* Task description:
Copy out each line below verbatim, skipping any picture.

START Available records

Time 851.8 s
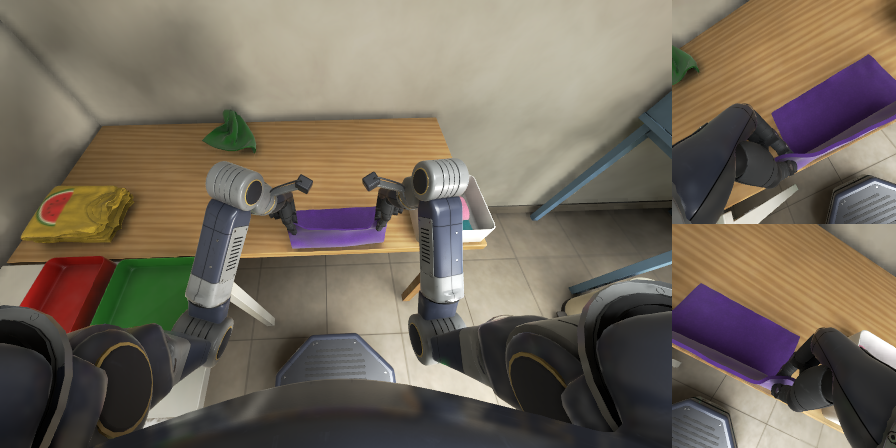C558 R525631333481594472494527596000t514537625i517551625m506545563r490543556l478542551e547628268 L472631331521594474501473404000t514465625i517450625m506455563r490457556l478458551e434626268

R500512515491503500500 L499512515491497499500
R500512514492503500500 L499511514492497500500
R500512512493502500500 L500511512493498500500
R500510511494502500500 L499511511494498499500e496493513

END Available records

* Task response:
Time 851.8 s
C558 R525631333481594472494527596000t514537625i517551625m506545563r490543556l478542551e547628268 L472631331521594474501473404000t514465625i517450625m506455563r490457556l478458551e434626268

R500512515491503500500 L499512515491497499500
R500512514492503500500 L499511514492497500500
R500512512493502500500 L500511512493498500500
R500510511494502500500 L499511511494498499500e496493513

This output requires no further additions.